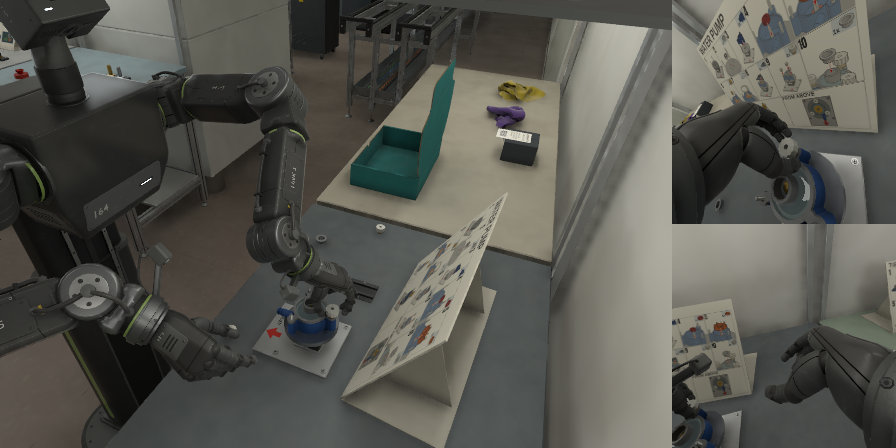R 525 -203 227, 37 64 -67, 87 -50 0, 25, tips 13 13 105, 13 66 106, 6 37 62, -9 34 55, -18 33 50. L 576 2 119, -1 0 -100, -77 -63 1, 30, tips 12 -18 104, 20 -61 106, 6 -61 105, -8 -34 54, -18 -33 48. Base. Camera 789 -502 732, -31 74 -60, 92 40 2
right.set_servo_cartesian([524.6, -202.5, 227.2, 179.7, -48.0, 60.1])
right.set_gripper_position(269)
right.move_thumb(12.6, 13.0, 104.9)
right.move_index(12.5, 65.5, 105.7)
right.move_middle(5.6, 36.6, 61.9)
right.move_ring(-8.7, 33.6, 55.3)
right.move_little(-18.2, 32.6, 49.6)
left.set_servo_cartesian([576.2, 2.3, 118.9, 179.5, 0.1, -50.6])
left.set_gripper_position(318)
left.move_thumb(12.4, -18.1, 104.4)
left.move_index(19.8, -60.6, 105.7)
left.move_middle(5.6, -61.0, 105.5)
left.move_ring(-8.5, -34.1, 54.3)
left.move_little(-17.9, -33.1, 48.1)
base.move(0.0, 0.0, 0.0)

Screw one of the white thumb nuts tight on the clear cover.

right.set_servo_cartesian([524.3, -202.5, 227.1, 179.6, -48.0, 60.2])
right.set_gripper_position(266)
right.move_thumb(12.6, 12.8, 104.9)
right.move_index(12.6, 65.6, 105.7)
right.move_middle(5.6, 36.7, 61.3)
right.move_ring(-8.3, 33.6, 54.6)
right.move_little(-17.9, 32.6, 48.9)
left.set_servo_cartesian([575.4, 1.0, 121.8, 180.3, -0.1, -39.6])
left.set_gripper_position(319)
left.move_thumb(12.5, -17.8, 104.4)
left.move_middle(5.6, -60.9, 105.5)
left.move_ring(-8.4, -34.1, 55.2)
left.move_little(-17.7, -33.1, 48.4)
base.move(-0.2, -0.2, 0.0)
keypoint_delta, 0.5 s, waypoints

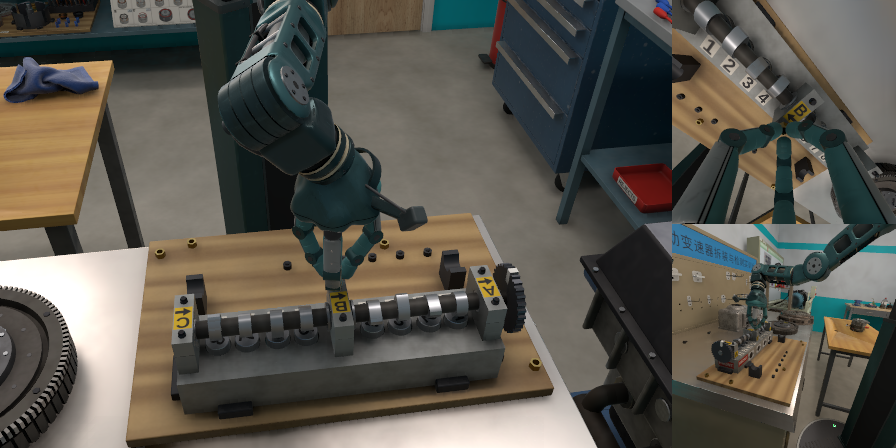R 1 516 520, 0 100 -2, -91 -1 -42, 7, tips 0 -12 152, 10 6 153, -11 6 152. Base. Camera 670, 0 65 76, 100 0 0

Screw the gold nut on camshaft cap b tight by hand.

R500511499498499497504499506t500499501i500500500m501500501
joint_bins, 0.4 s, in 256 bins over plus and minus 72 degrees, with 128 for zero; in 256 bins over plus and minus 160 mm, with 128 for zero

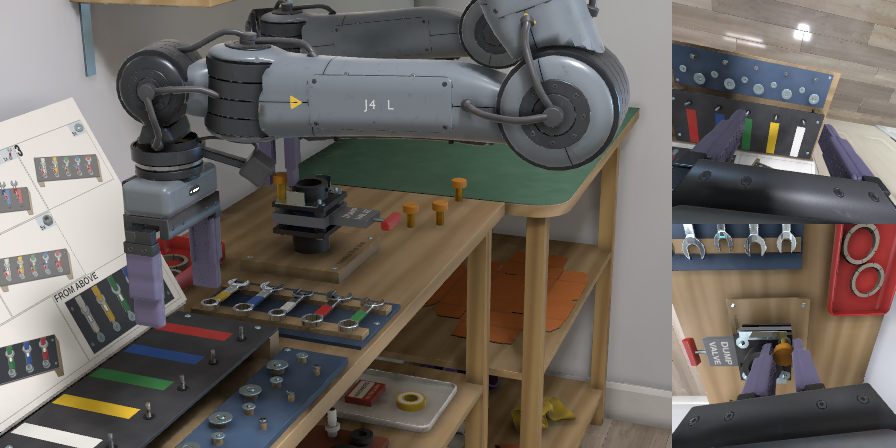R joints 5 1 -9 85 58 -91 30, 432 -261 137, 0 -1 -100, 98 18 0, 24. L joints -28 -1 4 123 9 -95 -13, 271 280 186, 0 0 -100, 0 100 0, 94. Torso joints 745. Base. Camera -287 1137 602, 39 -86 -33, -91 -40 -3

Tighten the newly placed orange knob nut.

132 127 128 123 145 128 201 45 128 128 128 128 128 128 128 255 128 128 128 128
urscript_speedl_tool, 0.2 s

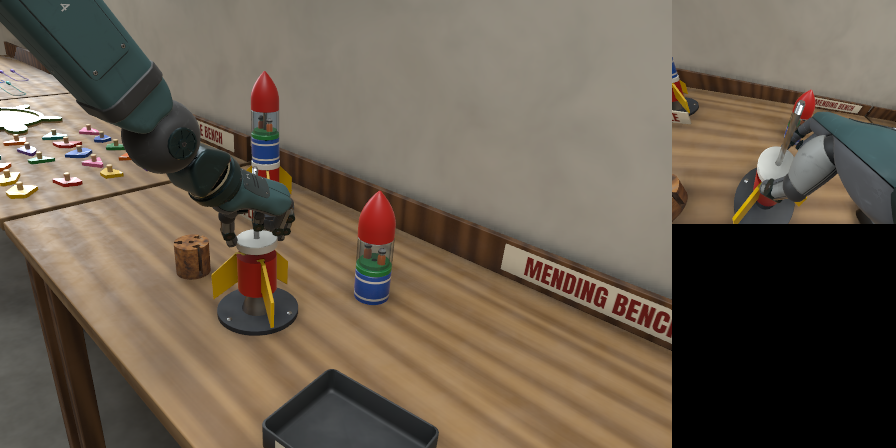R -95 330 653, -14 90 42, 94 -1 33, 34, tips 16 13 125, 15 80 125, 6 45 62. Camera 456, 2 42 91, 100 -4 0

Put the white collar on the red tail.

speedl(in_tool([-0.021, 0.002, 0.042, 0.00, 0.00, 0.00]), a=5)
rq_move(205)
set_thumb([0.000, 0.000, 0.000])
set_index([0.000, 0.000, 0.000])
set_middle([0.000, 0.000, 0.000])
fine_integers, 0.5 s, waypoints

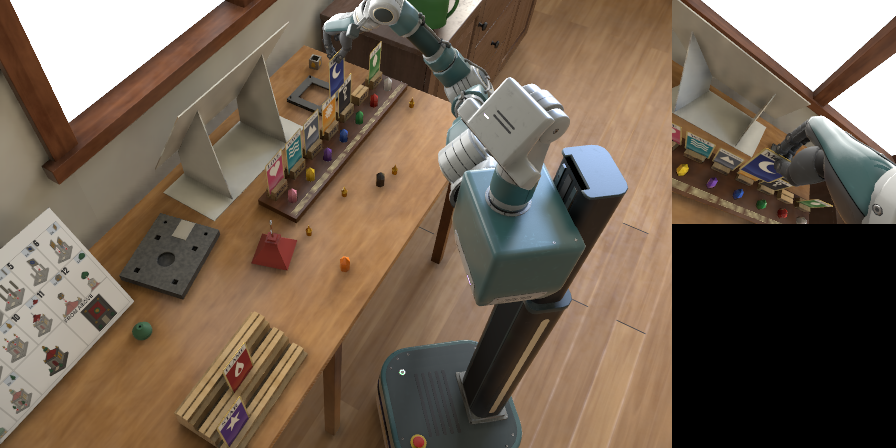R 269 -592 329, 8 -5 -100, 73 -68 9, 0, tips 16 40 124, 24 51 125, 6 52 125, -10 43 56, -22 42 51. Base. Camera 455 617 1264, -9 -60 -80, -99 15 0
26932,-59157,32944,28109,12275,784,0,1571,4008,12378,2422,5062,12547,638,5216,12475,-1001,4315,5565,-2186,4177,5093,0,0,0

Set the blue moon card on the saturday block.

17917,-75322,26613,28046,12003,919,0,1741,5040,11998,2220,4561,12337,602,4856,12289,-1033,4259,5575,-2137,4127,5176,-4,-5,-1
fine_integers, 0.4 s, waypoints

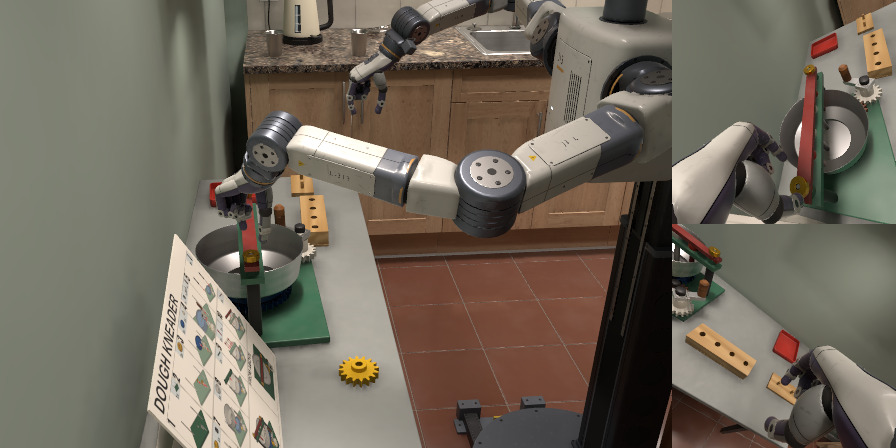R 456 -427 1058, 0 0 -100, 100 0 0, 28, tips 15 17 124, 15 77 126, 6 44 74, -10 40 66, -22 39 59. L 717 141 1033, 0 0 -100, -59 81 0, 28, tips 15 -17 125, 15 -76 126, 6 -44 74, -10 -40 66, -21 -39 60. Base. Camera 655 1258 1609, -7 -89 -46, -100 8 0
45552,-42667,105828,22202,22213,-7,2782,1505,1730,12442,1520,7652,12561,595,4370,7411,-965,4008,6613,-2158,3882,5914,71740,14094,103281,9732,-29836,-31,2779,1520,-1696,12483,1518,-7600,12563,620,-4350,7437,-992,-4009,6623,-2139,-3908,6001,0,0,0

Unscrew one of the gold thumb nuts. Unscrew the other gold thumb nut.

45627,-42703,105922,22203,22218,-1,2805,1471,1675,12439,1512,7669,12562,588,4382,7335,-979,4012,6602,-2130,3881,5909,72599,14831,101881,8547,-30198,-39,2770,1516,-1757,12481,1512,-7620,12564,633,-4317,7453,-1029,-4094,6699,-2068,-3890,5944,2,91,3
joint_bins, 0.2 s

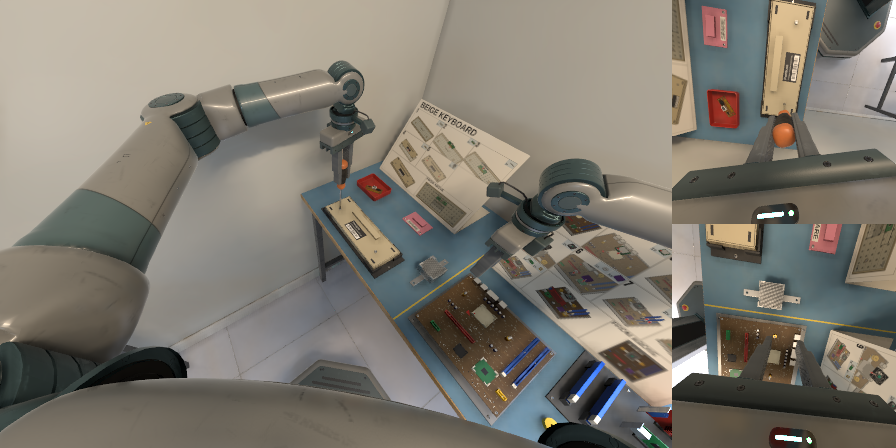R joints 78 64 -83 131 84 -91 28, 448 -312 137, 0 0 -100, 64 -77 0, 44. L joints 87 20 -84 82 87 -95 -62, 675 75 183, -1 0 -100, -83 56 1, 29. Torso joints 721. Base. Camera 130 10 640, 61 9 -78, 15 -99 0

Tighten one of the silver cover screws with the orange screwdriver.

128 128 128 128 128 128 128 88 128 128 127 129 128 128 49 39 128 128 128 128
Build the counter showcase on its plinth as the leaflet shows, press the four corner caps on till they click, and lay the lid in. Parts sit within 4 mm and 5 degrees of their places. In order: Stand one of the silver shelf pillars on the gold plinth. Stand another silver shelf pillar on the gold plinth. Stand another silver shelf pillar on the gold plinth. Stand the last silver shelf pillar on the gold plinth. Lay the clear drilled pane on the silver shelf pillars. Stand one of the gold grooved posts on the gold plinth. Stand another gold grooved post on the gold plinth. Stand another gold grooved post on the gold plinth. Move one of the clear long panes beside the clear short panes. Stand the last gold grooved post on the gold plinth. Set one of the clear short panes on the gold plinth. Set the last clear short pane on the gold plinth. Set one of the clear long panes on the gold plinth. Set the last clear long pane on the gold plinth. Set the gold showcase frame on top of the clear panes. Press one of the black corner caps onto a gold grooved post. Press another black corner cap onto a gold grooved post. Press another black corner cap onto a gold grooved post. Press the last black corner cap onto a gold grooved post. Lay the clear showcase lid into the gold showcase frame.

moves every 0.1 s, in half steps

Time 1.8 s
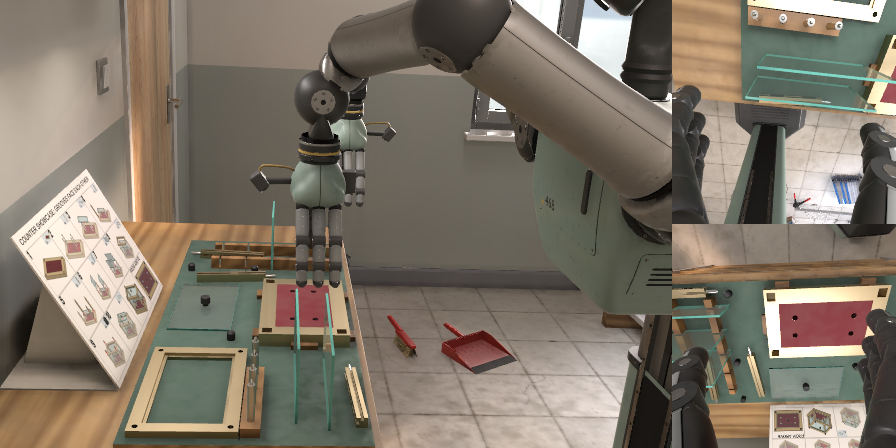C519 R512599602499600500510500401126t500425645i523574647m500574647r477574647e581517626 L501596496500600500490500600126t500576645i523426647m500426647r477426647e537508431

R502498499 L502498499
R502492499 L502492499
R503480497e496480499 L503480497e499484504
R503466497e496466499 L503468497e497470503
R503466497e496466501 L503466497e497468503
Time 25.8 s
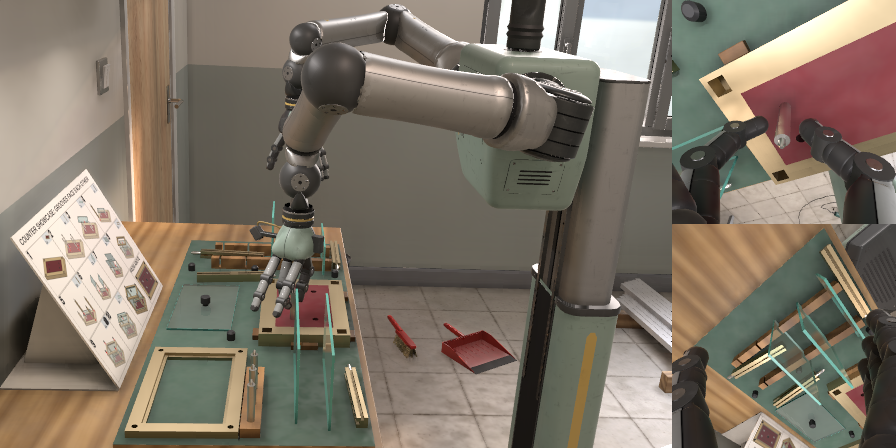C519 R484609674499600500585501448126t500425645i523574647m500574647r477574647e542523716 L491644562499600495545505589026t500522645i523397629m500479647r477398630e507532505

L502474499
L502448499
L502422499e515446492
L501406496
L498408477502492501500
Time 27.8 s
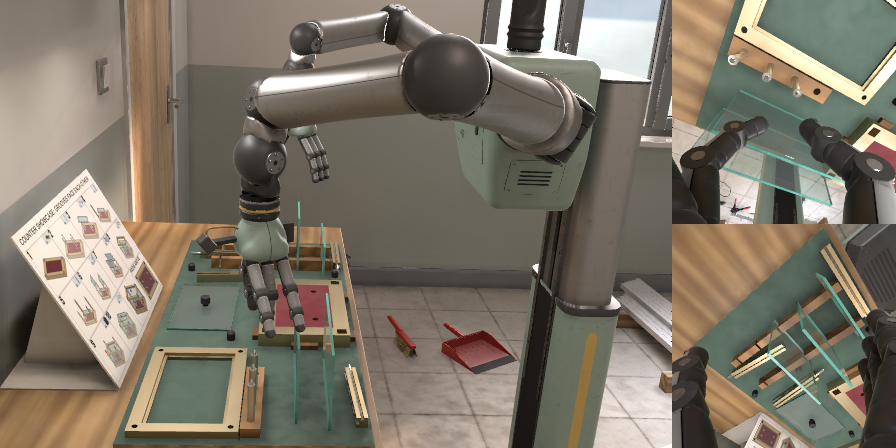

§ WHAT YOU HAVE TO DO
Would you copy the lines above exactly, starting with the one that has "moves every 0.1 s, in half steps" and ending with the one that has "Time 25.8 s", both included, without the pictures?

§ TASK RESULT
moves every 0.1 s, in half steps

Time 1.8 s
C519 R512599602499600500510500401126t500425645i523574647m500574647r477574647e581517626 L501596496500600500490500600126t500576645i523426647m500426647r477426647e537508431

R502498499 L502498499
R502492499 L502492499
R503480497e496480499 L503480497e499484504
R503466497e496466499 L503468497e497470503
R503466497e496466501 L503466497e497468503
Time 25.8 s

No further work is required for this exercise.